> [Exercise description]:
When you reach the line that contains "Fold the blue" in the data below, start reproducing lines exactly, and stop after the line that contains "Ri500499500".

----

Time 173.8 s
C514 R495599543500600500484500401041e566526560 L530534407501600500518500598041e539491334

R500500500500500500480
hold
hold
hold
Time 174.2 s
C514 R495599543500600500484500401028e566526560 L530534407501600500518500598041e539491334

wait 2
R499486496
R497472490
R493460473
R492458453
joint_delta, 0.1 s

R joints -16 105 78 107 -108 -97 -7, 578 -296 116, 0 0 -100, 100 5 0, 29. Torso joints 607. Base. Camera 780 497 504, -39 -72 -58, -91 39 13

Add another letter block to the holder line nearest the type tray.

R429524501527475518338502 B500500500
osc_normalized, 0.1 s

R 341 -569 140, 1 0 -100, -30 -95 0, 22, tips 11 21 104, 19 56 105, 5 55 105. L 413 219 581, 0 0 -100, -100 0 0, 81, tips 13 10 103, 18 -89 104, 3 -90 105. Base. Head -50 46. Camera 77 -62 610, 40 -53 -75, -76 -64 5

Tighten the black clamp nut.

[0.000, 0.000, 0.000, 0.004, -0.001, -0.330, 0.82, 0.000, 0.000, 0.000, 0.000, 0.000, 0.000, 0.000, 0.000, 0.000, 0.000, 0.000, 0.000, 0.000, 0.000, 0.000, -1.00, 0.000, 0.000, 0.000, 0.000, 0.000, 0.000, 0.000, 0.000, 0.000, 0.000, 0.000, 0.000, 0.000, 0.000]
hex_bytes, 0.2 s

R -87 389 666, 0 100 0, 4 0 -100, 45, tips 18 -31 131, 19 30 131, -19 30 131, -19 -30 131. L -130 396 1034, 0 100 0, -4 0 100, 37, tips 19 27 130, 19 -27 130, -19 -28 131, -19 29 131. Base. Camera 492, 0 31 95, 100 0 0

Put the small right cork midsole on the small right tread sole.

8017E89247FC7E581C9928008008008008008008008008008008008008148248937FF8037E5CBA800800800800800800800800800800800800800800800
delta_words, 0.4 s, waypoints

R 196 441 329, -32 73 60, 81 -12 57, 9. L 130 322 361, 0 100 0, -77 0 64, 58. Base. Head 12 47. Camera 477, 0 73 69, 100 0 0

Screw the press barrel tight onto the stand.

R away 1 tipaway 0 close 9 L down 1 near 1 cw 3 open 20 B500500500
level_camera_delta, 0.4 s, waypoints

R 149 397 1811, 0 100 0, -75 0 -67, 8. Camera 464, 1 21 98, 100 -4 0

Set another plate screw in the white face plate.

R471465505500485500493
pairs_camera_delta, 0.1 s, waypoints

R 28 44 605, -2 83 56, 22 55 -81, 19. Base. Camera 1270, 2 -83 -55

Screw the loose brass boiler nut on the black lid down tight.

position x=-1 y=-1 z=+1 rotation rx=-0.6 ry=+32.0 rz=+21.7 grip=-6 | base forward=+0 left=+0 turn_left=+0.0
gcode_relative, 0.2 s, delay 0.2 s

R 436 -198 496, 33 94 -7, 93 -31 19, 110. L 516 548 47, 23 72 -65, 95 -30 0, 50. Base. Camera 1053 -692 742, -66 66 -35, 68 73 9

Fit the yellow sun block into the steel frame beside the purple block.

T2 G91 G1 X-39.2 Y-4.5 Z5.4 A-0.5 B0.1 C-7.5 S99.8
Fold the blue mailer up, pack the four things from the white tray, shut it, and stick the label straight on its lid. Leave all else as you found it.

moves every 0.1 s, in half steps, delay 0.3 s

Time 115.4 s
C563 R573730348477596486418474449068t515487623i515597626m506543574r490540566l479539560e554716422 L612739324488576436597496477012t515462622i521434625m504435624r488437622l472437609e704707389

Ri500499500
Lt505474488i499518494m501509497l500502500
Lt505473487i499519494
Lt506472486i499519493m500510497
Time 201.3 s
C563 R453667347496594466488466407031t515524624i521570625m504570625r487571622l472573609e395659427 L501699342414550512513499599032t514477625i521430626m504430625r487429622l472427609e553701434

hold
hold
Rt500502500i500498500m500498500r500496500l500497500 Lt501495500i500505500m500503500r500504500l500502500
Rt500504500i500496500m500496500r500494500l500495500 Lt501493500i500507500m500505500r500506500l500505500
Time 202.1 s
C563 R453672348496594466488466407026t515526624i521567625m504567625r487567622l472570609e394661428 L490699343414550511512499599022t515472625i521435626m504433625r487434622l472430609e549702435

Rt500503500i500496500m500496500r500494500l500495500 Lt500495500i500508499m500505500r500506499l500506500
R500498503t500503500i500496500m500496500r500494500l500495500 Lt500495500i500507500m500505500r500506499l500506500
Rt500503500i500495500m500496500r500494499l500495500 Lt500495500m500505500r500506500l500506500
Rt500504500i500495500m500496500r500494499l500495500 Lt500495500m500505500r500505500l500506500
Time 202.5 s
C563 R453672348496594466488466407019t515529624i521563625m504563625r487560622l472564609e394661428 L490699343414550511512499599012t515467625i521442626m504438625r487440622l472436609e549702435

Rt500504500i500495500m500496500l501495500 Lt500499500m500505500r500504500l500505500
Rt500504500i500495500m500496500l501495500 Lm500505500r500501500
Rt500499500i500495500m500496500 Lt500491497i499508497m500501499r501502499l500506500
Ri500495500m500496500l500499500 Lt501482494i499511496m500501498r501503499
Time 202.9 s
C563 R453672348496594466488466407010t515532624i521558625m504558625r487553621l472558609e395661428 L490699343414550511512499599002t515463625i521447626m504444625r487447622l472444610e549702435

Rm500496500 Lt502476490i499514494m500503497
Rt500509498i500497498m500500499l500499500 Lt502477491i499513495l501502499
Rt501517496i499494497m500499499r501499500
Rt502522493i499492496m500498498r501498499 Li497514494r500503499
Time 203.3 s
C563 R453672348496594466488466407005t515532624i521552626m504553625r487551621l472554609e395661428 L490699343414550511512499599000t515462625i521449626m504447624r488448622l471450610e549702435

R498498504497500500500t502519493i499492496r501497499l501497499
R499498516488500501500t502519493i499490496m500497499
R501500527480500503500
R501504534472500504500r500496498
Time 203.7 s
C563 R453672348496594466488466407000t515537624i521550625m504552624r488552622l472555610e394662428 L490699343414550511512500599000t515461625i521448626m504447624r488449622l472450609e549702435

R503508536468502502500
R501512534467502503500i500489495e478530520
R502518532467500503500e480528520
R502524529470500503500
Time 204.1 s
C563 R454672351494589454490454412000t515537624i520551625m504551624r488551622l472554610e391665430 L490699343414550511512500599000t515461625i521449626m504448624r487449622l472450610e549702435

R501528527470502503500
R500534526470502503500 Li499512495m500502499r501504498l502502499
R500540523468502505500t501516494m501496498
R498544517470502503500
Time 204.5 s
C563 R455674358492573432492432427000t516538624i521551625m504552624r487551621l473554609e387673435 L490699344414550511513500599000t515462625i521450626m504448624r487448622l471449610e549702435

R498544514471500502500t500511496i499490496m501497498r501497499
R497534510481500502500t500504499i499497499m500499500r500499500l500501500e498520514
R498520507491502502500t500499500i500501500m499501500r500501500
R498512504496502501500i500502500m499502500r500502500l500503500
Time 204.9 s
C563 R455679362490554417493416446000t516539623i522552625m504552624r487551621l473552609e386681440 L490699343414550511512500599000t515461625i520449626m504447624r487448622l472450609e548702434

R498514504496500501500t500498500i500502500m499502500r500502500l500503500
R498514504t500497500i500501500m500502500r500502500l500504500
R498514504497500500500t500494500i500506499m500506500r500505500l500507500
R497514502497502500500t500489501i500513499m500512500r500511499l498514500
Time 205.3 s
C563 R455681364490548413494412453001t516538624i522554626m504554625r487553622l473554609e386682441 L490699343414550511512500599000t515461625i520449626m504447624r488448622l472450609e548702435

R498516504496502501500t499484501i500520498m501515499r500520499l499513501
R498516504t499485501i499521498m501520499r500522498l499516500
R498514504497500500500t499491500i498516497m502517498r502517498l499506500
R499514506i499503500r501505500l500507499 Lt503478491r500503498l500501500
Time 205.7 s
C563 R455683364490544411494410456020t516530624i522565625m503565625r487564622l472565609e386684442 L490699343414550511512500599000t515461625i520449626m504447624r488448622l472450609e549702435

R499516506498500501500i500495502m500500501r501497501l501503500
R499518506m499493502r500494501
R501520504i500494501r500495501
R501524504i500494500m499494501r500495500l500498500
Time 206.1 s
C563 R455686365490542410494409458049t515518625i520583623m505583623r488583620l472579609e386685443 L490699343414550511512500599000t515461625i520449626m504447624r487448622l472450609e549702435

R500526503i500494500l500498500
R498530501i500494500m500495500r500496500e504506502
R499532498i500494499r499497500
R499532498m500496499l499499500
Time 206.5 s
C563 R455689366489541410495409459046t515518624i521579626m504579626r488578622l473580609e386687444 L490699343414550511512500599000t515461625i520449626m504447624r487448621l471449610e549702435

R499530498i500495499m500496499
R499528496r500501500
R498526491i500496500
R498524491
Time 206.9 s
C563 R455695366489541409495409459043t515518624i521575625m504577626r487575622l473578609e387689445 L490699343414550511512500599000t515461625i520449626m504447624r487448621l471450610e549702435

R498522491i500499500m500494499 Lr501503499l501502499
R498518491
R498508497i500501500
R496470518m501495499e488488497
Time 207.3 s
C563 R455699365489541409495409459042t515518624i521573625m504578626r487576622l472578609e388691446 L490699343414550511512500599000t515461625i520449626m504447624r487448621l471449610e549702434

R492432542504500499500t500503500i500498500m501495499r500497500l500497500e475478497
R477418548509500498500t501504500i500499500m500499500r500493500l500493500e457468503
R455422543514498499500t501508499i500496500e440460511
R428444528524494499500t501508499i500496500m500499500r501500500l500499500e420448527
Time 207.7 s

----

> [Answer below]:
Fold the blue mailer up, pack the four things from the white tray, shut it, and stick the label straight on its lid. Leave all else as you found it.

moves every 0.1 s, in half steps, delay 0.3 s

Time 115.4 s
C563 R573730348477596486418474449068t515487623i515597626m506543574r490540566l479539560e554716422 L612739324488576436597496477012t515462622i521434625m504435624r488437622l472437609e704707389

Ri500499500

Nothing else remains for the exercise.